The animal rightists’ modus operandi is easy to understand and it has nothing to do with saving nature for the benefit of current and future generations of South Africans. Their whole purpose is to raise money for themselves. Raising money from a thoroughly alarmed public who are made-to-be-alarmed by reason of the animal rightists’ own false propaganda. So, getting the public to be alarmed, is the first step in their self-seeking money-making strategy. And, to get the public to be alarmed, they fabricate extravagant and emotionally-charged propaganda stories that are simply not true. So they are lies.

For example, they tell the public that the African elephant is endangered, that it is facing extinction, that every single elephant in creation needs to be saved from cruel hunters, unscrupulous poachers and even-more-cruel government wildlife managers who advocate elephant hunting and culling as legitimate elephant management tools.

Why are these stories lies? They are lies because (for example) Kruger National Park is carrying (so the Kruger scientists have told us) 34 000 elephants, when the elephant carrying capacity for the whole of Kruger National Park according to my own calculations is 3500 (+/- 500) (i.e. one elephant per five square kilometers). So, in reality, Kruger is carrying some ten times the number of elephants that it should be carrying. How can that be construed as representing elephants facing extinction?

The same argument applies when you consider:
(1) That Zimbabwe’s Hwange National Park is said to be carrying 50 000 elephants when its carrying capacity, in 1960, was calculated to be 2 500. Hwange therefore is, arguably, carrying 20 times too many elephants.

(2) The same argument applies when the elephant population of Zimbabwe’s tiny Gonarezhou National Park is considered.
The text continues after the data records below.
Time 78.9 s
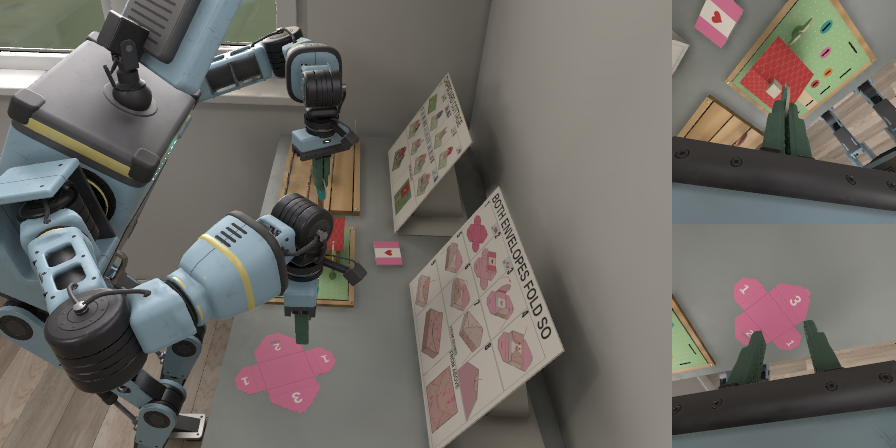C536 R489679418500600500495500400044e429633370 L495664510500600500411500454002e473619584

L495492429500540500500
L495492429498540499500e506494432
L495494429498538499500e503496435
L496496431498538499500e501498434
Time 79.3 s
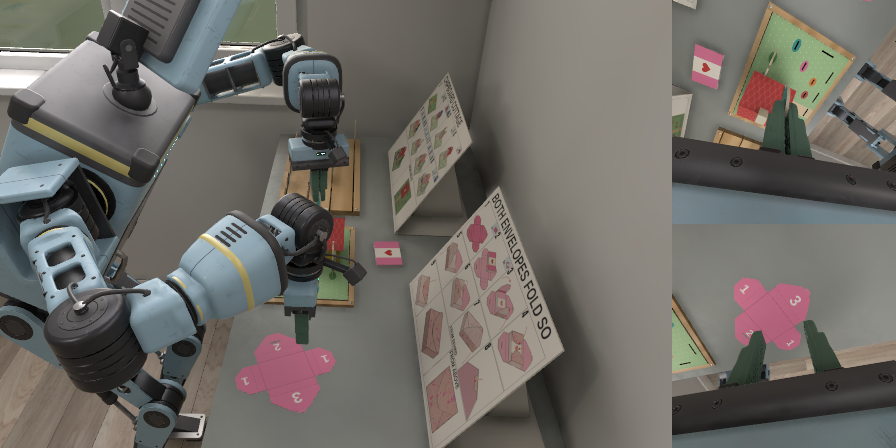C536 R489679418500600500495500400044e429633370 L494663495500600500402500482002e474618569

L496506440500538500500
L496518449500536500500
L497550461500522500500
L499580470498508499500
The Gonarezhou should be carrying no more than 1 000 elephants and it is currently carrying 14 000.

(3) When I tell you that Botswana’s KAZA-Trans Frontier Conservation Area is carrying somewhere between 220 000 and 250 000 elephants and that those elephants are visibly destroying their own habitat hand-over fist, you might understand my deep concern.
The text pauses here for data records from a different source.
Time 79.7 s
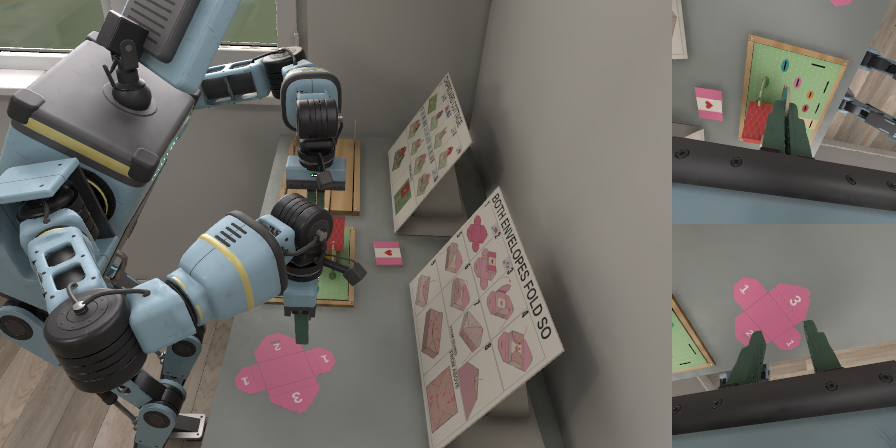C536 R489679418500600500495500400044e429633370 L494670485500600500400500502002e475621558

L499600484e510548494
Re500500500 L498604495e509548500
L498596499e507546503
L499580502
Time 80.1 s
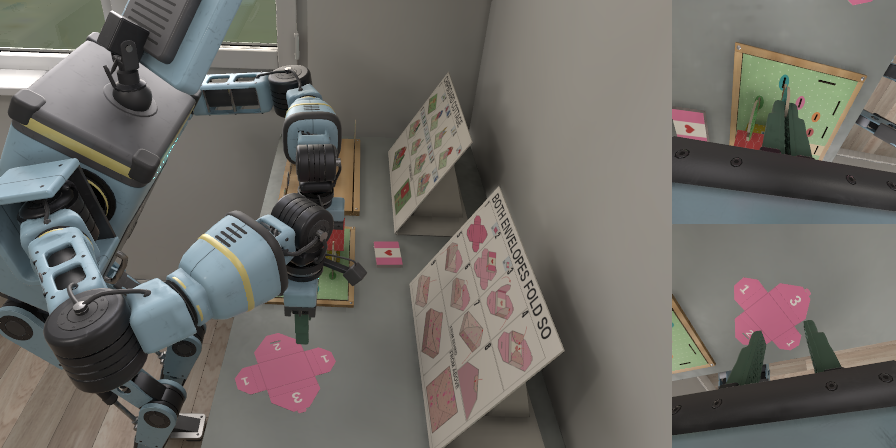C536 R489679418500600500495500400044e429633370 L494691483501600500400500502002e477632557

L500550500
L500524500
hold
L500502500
Note: I have not stated an elephant carrying capacity for the KAZA-TFCA which is because I don’t know what it is (although I suspect it to be roughly the same as applies to Hwange – one elephant per five square kilometers).

Note: Hwange is part of the KAZA-TFCA. But when I tell you that practically every big tree species (edible to elephants) in the KAZA-TFCA has already been rendered virtually extinct; that 50 years ago those very same trees were the favourite elephant food species; and that practically all those trees that are still alive in the KAZA-TFCA, today, are not palatable to elephants – those facts should start to get everybody worried. And this scenario is clearly not one that supports the animal rightists’ alarmist statement that Africa’s elephants are facing extinction.

The truth of this matter is this: When someone tells a lie, and then solicits funds and accepts donations on the basis of that lie, from the very people he has told that lie to, such an action is called “fraud”. And, according to the American RICO Act (Racketeering Influenced Criminal Organisations Act), when that same fraud is perpetrated twice inside a period of ten years, the fraud is legally reconstituted into being a “racket”. And, (according to the RICO Act), racketeering is organized crime. Ipso facto, the animal rights movement is organised crime.

Whenever our government, our government departments and/or our government officials, allow the animal rights movement to operate within our society with impunity (as is the case today), therefore, we are actually aiding and abetting organized criminal operations within South African society.

Animal Rights-ism is not the same thing as Animal Welfare-ism! They are as similar to each other as is chalk is to cheese!